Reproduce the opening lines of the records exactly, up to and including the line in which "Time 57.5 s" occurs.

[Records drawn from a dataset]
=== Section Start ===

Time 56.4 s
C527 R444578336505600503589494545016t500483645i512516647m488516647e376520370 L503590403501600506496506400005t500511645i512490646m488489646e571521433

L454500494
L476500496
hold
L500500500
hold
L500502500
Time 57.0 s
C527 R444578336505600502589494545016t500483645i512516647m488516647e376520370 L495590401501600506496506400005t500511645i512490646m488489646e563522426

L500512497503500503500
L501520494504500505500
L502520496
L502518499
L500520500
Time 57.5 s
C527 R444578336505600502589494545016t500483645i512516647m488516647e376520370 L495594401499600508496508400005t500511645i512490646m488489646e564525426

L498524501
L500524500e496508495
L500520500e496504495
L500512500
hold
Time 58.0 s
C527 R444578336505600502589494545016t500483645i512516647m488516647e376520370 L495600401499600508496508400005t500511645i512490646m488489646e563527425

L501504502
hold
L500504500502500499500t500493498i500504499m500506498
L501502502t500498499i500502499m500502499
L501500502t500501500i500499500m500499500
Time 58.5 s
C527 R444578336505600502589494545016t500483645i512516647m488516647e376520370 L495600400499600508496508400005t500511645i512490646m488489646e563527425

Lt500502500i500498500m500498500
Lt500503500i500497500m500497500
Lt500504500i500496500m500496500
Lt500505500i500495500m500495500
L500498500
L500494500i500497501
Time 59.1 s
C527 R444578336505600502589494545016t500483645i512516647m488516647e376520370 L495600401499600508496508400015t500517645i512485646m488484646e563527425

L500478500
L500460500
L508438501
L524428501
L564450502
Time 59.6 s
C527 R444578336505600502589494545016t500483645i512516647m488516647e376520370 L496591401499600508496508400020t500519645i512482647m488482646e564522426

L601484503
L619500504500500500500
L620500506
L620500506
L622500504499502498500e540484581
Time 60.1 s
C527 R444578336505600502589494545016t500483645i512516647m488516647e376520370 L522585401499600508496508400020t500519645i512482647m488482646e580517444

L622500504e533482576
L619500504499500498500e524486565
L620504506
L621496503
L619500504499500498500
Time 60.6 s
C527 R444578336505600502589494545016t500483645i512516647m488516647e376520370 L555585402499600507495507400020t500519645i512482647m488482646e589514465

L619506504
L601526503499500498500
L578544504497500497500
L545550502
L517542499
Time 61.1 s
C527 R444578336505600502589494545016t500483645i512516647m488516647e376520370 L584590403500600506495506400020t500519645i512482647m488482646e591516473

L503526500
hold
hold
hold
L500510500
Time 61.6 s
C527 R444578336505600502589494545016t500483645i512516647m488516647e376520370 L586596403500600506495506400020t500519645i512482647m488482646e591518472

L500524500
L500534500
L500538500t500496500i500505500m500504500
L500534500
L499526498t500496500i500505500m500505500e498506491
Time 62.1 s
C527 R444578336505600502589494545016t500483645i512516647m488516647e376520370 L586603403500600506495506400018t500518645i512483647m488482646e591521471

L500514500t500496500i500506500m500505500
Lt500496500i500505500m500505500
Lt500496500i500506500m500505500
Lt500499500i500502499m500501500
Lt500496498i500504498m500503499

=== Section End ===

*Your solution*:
Time 56.4 s
C527 R444578336505600503589494545016t500483645i512516647m488516647e376520370 L503590403501600506496506400005t500511645i512490646m488489646e571521433

L454500494
L476500496
hold
L500500500
hold
L500502500
Time 57.0 s
C527 R444578336505600502589494545016t500483645i512516647m488516647e376520370 L495590401501600506496506400005t500511645i512490646m488489646e563522426

L500512497503500503500
L501520494504500505500
L502520496
L502518499
L500520500
Time 57.5 s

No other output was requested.